The Next-Token Prediction Pipeline: From Raw Text to Transformer Output
Demystifying the token-to-token pipeline replaces the illusion of 'understanding' with a concrete mental model of matrix operations and probability. That clarity helps developers debug generation, choose sampling parameters, and reason about costs, latency, and failure modes.
An LLM's core loop is deceptively simple: given a sequence of tokens, predict the most likely next token. Under the hood, raw text is tokenized into sub-word units and converted to numeric IDs. Those IDs are then mapped to high-dimensional embedding vectors that capture semantic meaning, and positional encodings are added so the model knows word order. The resulting vectors flow through many Transformer blocks, where self-attention layers let each token weigh the relevance of every other token in the context, and feed-forward layers refine the representation. The final hidden state is projected across the entire vocabulary to produce logits, which a softmax turns into a probability distribution. A sampling strategy picks the next token, the output is decoded back to text, and the cycle repeats until a stop condition is met. Every step—from tokenization to decoding—is a deterministic pipeline of matrix math and probability, not magic.
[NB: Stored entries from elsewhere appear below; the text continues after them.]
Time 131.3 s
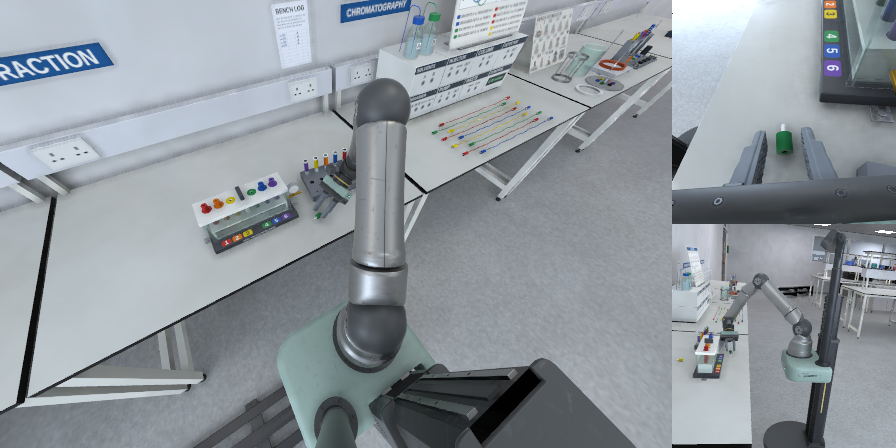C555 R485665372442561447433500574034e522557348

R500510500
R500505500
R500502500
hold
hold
Calling it 'next-word prediction' is a misnomer that hides the sub-word tokenization step; the model predicts tokens, which can be punctuation, word fragments, or code snippets.
Embedding vectors form a semantic space where analogies like 'king - man + woman ≈ queen' emerge purely from statistical training, not explicit rules.
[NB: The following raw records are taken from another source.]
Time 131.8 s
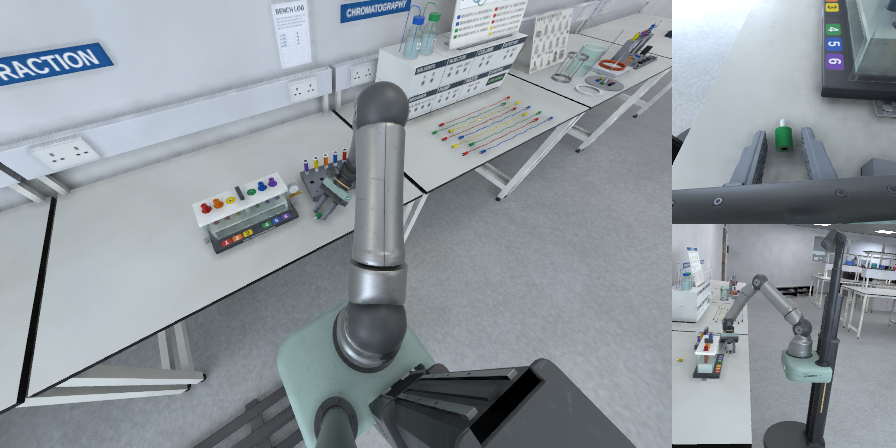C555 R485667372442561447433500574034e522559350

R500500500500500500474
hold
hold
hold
Self-attention is not human-like focus but a vector-similarity mechanism—Query and Key dot products determine relevance, and Value vectors carry the information to be aggregated.
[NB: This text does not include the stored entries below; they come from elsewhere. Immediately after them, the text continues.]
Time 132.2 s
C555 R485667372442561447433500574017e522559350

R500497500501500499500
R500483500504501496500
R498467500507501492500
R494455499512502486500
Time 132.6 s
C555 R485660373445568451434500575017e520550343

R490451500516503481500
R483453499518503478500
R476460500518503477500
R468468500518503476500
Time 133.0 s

The same token can have a completely different internal representation depending on its surrounding context, which is why polysemy is handled without separate dictionary entries.
Temperature is not just a creativity slider; it directly modifies the softmax distribution, and choosing it poorly can make output either incoherent or repetitive.
Every API call to an LLM is a loop of matrix multiplications over a fixed vocabulary, which explains why costs scale with both input length and output length.